In adjudicating a Rule 12(b)(6) motion, the scope of what a court may consider is necessarily constrained: a court may "consider only the complaint, exhibits attached to the complaint, matters of public record, as well as undisputedly authentic documents if the complainant's claims are based upon these documents." United States v. Gertsman, No. 15-8215, 2016 WL 4154916, at *3 (D.N.J. Aug. 4, 2016) (quoting Guidotti v. Legal Helpers Debt Resolution, L.L.C., 716 F.3d 764, 772 (3d Cir. 2013)).
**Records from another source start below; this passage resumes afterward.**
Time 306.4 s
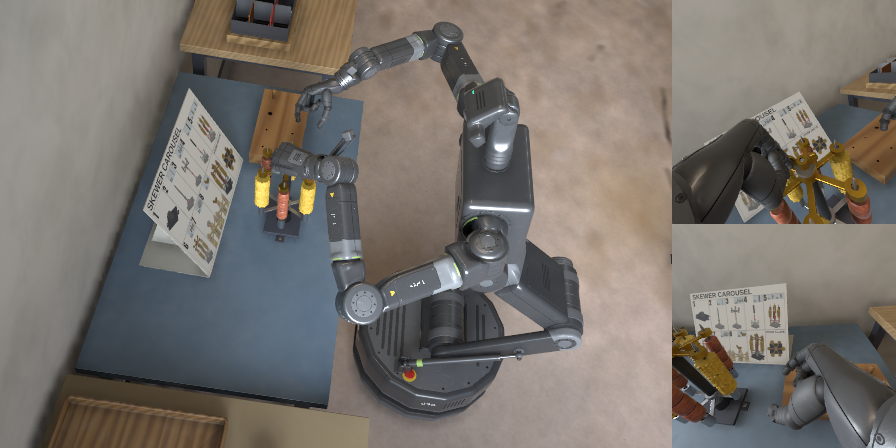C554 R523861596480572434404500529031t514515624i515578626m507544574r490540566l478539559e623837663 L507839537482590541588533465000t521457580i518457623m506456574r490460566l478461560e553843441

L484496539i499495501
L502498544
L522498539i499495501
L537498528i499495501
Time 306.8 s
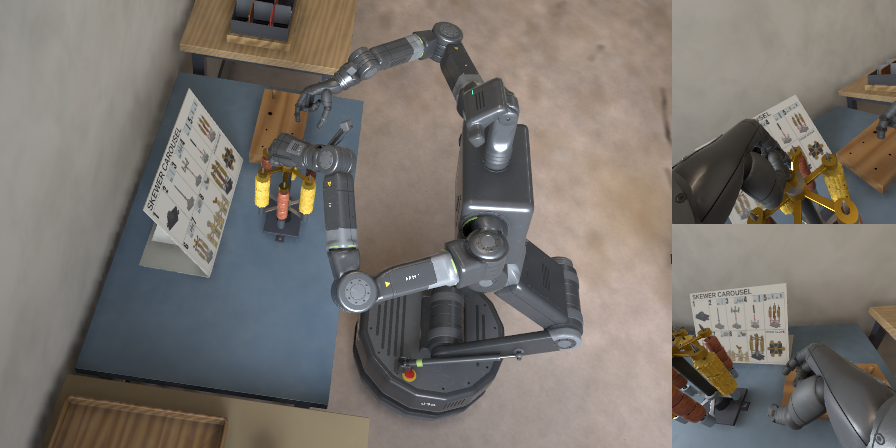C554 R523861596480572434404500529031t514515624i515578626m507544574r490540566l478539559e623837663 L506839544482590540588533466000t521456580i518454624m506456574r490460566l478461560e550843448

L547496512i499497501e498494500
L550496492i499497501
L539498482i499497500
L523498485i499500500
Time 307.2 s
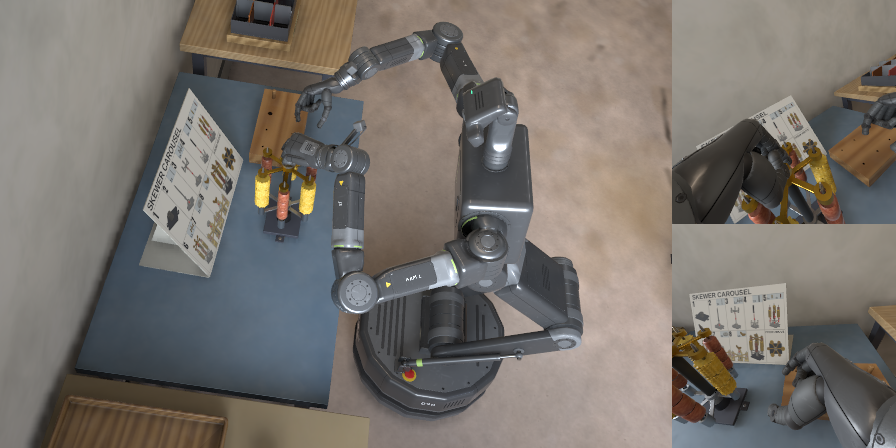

Additionally, a court adjudicating a Rule 12(b)(6) motion may take judicial notice of certain undisputed facts. See Devon Drive Lionville, LP v. Parke Bancorp, Inc., No. CV 15-3435, 2017 WL 5668053, at *9 (E.D. Pa. Nov. 27, 2017).
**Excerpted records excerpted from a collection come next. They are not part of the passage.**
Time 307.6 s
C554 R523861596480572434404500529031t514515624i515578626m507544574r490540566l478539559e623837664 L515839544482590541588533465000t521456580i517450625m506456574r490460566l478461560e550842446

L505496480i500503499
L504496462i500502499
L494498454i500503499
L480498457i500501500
B. Pro se court filings — liberal construction
Additionally, as noted, pro se filings like Garland's motions and related documents "must be liberally construed." Liggon-Redding v. Estate of Sugarman, 659 F.3d 258, 265 (3d Cir. 2011) (citing Hartmann v. Carroll, 492 F.3d 478, 482 n.8 (3d Cir.2007)). At the same time, however, pro se litigants "[are] not excused from conforming to the standard rules of civil procedure." Peterson v. Weiss, No. CIV.A. 12-5431, 2012 WL 6042795, at *1 (D.N.J. Dec. 3, 2012) (quoting McNeil v. United States, 508 U.S. 106, 113 (1993)); see Sykes v. Blockbuster Video, 205 F. App'x 961, 963 (3d Cir. 2006) (explaining that pro se plaintiffs are expected to comply with the Federal Rules of Civil Procedure).
IV. DISCUSSION
A. Garland's claims against the City
Garland's federal constitutional claims are brought pursuant to 42 U.S.C. § 1983. See Am. Compl, Preliminary Statement. Because the nature and scope of § 1983 liability differs significantly depending on whether the alleged tortfeasor is an individual actor or a municipality, a brief review of these differences is necessary to determine the viability of Garland's claims against the City.
1. Legal principles
a. Liability under 42 U.S.C. § 1983 generally
Title 42 U.S.C. § 1983 provides as follows:
Every person who, under color of any statute, ordinance, regulation, custom, or usage, of any state . . . subjects, or causes to be subjected, any citizen of the United States or other person within the jurisdiction thereof to the deprivation of any rights, privileges, or immunities secured by the Constitution and laws, shall be liable to the party injured in an action at law, suit in equity, or other proper proceeding for redress . . . .Section 1983 "is not itself a source of substantive rights"; rather, the statute is a "method for vindicating federal rights elsewhere conferred by those parts of the United States Constitution and federal statutes that it describes." Baker v. McCollan, 443 U.S. 137, 145 n.3 (1979); Grammer v. John J. Kane Reg'l Centers-Glen Hazel, 570 F.3d 520, 525 (3d Cir. 2009) (explaining that § 1983 "is a vehicle for imposing liability against anyone who, under color of state law, deprives a person of 'rights, privileges, or immunities secured by the Constitution and laws'"); see Three Rivers Ctr. for Indep. Living v. Hous. Auth. of City of Pittsburgh, 382 F.3d 412, 422 (3d Cir. 2004) ("Once the plaintiff establishes the existence of a federal right, there arises a rebuttable presumption that the right is enforceable through the remedy of § 1983.").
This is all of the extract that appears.